Department workplaces purchased shut down until Thursday

Agencies cut employees utilizing lump-sum payments, early retirement

Thursday is due date to submit plans for large-scale layoffs

(Adds new federal government report on inappropriate payments, paragraphs 12-14)

By Timothy Gardner, Tim Reid, Alexandra Alper and Marisa Taylor

WASHINGTON, March 11 (Reuters) – The U.S. Department of Education stated on Tuesday it would lay off nearly half its staff, a possible precursor to closing altogether, as government agencies rushed to satisfy President Donald Trump’s deadline to submit plans for a second round of mass layoffs.
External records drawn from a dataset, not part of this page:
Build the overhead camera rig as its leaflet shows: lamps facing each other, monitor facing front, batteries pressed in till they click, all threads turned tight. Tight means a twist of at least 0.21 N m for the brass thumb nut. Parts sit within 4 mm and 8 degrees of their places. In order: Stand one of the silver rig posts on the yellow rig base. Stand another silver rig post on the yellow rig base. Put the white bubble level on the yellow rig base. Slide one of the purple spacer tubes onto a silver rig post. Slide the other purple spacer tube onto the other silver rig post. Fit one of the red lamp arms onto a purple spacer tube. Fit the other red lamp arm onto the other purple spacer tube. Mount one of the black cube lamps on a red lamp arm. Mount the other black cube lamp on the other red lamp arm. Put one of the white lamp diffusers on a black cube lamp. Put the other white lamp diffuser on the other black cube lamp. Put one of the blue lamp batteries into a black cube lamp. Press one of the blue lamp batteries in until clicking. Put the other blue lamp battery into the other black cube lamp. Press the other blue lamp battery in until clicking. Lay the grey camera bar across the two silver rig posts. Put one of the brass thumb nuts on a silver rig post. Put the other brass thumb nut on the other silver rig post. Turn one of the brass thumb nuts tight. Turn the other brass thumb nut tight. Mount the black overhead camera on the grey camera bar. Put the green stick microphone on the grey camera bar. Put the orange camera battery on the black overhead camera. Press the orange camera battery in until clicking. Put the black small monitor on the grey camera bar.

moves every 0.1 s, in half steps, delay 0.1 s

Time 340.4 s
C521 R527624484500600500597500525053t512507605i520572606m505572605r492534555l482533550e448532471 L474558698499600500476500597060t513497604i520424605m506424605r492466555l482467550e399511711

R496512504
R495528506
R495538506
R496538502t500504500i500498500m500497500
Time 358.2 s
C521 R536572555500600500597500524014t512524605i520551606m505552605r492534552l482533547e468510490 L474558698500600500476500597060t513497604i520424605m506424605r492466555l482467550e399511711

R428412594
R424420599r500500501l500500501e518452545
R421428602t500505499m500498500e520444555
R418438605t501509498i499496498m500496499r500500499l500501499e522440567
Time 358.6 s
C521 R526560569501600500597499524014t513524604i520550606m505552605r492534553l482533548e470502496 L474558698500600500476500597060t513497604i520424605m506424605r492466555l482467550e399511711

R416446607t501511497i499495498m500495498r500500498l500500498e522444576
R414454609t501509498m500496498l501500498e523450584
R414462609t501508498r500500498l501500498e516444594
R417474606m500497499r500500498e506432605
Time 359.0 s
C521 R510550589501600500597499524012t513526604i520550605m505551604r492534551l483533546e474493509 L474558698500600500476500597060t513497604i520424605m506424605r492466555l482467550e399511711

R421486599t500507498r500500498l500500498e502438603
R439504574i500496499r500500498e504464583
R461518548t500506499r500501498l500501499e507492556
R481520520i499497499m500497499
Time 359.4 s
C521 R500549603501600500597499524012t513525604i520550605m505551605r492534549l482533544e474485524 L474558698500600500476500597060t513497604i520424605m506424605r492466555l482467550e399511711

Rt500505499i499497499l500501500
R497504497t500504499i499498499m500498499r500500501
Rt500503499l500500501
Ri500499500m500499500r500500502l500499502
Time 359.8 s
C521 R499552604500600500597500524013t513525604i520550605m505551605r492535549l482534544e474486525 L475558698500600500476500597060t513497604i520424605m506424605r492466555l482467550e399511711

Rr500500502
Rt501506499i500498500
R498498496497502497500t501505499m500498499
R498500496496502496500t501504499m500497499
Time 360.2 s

The terminations are part of the department’s “last objective,” it stated in a news release, mentioning Trump’s vow to remove the department, which oversees $1.6 trillion in college loans, implements civil liberties laws in schools and provides federal financing for needy districts.

Asked on Fox News whether the shootings would lead to the department’s dismantling, Secretary of Education Linda McMahon said “yes,” including that doing so “was the president’s mandate.” The layoffs would leave the department with 2,183 employees, below 4,133 when Trump took workplace in January.

Before revealing the layoffs, the agency purchased offices in the Washington area near to personnel from Tuesday evening through Wednesday, according to an internal notification seen by Reuters. An Education Department spokesperson did not instantly react to concerns about the nature of the security problems prompting the closures.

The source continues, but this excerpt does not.